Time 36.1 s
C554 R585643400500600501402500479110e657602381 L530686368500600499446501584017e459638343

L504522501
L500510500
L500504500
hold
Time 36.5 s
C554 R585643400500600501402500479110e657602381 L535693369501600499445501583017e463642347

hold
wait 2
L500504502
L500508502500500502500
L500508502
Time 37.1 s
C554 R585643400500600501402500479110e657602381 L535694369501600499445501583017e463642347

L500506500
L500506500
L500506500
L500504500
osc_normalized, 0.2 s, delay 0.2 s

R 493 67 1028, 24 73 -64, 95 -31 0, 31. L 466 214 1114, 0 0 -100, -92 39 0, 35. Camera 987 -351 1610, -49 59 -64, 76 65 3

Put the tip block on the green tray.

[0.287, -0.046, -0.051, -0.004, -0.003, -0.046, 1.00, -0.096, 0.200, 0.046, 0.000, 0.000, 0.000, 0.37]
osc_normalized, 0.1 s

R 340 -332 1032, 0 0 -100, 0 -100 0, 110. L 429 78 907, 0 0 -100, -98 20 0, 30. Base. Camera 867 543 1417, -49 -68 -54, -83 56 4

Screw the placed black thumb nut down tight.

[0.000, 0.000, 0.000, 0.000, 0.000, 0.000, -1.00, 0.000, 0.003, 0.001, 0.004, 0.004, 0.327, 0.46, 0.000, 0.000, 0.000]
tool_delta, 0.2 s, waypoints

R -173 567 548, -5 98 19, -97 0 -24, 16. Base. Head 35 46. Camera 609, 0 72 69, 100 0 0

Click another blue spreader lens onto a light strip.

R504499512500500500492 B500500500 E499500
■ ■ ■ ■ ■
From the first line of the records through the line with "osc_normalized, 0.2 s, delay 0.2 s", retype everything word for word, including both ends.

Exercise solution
Time 36.1 s
C554 R585643400500600501402500479110e657602381 L530686368500600499446501584017e459638343

L504522501
L500510500
L500504500
hold
Time 36.5 s
C554 R585643400500600501402500479110e657602381 L535693369501600499445501583017e463642347

hold
wait 2
L500504502
L500508502500500502500
L500508502
Time 37.1 s
C554 R585643400500600501402500479110e657602381 L535694369501600499445501583017e463642347

L500506500
L500506500
L500506500
L500504500
osc_normalized, 0.2 s, delay 0.2 s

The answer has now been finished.